Unfortunately, a major part of what’s inexplicable about The Lamp is Mike, who never ceases to be deeply offensive, but if you view this as a bizarre-world time capsule, it makes for an enjoyably surreal watch. Take for instance this one scene, which takes up no more than five minutes of the total run time: Mike barrels down the school hallway, grabs his ex in a chokehold, calls the principal the N word, and starts beating up Ted until Ms. Ferrell lays him out with a broomstick, flipping him over like a kung fu queen. This is a nuclear blast of lunacy that just keeps building into a stunning crescendo.

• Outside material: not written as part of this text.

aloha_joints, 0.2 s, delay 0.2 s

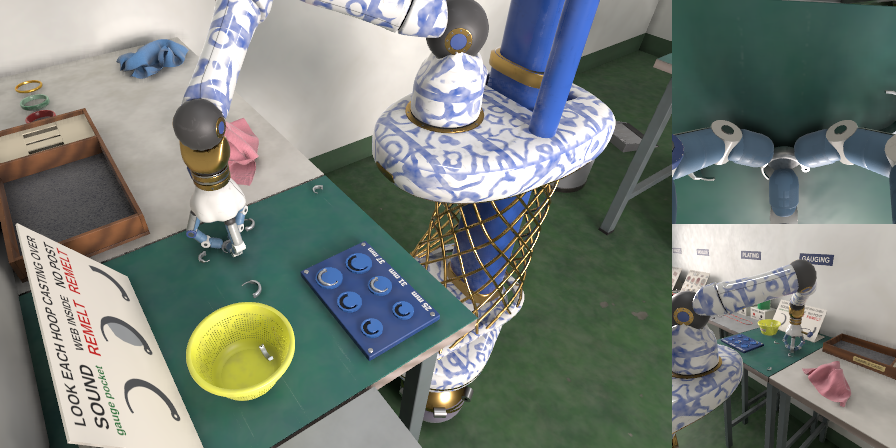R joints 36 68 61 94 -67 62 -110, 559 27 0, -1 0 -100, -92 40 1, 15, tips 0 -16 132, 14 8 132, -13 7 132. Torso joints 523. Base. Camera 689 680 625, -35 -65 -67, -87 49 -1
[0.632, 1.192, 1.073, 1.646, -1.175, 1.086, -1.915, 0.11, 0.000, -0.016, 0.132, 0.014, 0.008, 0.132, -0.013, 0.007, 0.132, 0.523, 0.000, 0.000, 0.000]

And it’s less than five percent of the movie!

Thankfully though, the N-word use is a one-time thing.

What else does The Lamp have to offer other than utter weirdness? OK, not a whole lot, but the death scenes – though bloodless – compensate for the lack of gore with a whole slew of explosive supernatural effects. This movie must have had a bit of a budget on it, because not only do we get a random car chase in the first act, we get a whole roster of kills involving people being levitated Elm Street style into a variety of gruesome demises. The kills could perhaps stand to be more creative, but they still maintain the madcap, anything-can-happen energy, with death pouring in from all sides rather than a single killer with an axe or whatever.

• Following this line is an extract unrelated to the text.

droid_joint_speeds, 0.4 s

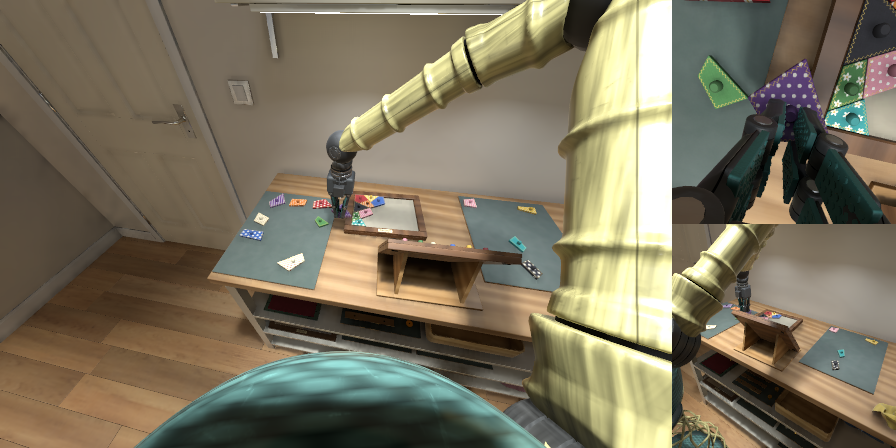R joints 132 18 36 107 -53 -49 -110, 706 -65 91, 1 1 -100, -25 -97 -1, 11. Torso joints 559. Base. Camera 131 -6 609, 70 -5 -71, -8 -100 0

It’s not a perfect movie, (don’t think I’ve forgiven Mike, who has a flagrantly unnecessary - though thankfully brief – rape scene) but The Lamp floats by being blissfully amusing in its own dumb-as-rocks way. If I can’t have actual quality I will accept something that’s thoroughly weird, and The Lamp gives me what I need.

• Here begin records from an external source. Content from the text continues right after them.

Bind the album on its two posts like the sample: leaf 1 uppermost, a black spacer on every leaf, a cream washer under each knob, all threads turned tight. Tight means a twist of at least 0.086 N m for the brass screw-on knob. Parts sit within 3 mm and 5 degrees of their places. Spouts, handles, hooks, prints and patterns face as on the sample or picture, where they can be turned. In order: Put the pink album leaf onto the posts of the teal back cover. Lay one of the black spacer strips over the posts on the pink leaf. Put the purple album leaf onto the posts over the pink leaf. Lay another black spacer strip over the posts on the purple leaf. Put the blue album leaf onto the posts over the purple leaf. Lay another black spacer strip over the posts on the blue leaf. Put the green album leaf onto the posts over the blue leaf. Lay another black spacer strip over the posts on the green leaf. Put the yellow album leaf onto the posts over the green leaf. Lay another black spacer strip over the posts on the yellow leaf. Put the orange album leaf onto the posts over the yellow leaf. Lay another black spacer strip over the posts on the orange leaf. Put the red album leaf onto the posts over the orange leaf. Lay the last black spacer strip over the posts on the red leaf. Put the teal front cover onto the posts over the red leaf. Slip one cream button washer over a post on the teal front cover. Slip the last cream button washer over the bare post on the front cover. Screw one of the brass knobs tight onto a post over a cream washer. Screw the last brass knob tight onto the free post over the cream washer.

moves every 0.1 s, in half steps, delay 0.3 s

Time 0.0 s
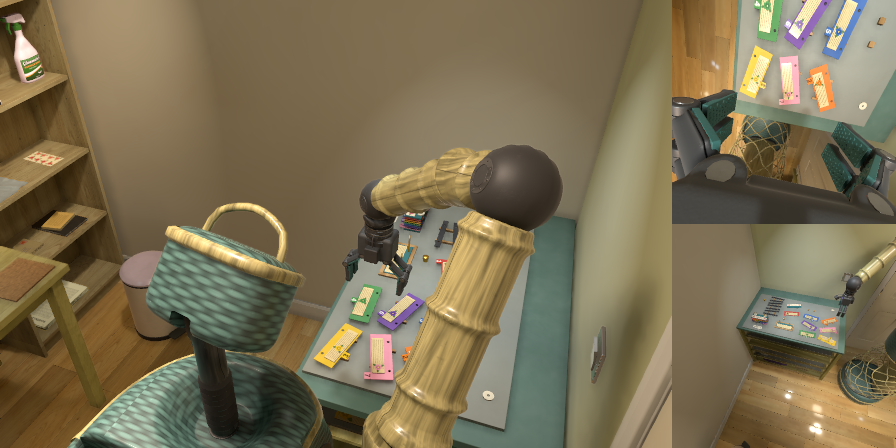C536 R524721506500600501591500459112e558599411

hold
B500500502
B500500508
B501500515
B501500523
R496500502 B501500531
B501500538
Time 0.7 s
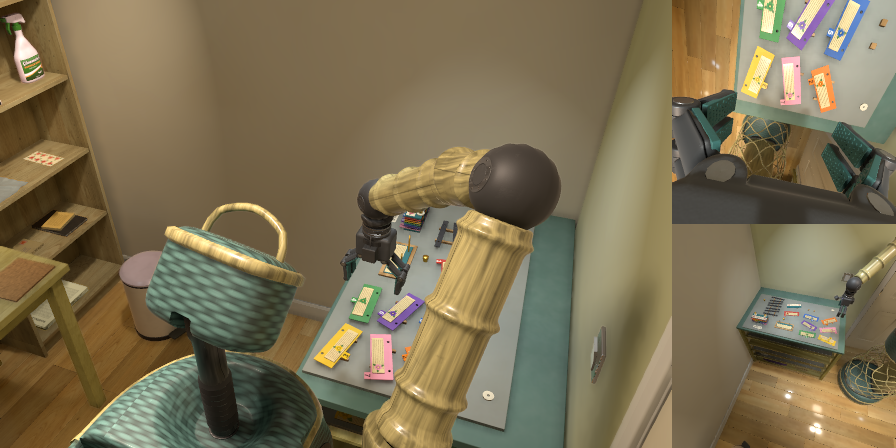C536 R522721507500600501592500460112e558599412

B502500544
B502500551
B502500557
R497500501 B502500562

Killer: Jinn (Jackson Bostwick)
Final Girl: Alex Wallace: Alex Wallace (Andra St. Ivanyi)
Best Kill: One of the robbers is hung with an invisible rope in a sublime effect that proves the movie certainly won’t be a waste of time.


Sign of the Times: Literally any outfit or song in the entire movie.
Scariest Moment: An old woman weakly protests as robbers steal the lamp and proceed to murder her with an axe.
Weirdest Moment: One of the museum’s security guards loudly sings opera while making his rounds.
Champion Dialogue: “I never said I was the wizard of coffee and toast.”
Body Count: 16; not including a female teen who presumably dies but we don’t specifically see it.
  1. Young Arab Woman dies… somehow.
  2. Random Dude is mauled offscreen.
  3. Old Arab Woman is axed to death.
  4. Max is cut in half or crushed or something, it's hard to tell.
  5.  Harley has his face impaled on an axe.
  6. Faylene is hung with an invisible rope.
  7. Dr. Theo Bressling has his head chopped with a ceiling fan.
  8. Bob is impaled on a spear.
  9. Ross is split in half offscreen.
  10. Babs is attacked by bath cobras.
  11. Terry is bitten by a snake in his pants.
  12. Tony gets his head twisted off by a medieval helmet.
  13. Mike is impaled with a viking helmet.
  14. Jeff is killed offscreen.
  15. Ted is devoured by a reanimated corpse.
  16. Dr. Wallace is killed offscreen.
TL;DR: The Lamp is a thoroughly weird and engrossing supernatural slasher flick.
Rating: 7/10
Word Count: 1317

1 comment:

  1. And he doesn't even rape his ex, he rapes a black woman, which feels a bit random, on top of everything else. When they open the door and are shown in silhouette with that headgear, I guess it was scary even, for a moment. But that kind of lunacy is all the movie has going for it. I didn't find it so engrossing but I believe it certainly deserves a watch.
    It does have kind of unexpectedly "high" production values. Well, for what it is. Someone sure enjoyed riding that camera on a crane or whatever they did for all of those POV shots of the monster flying around the museum. The lamp was neat I guess, although it looked like it had a glans or something.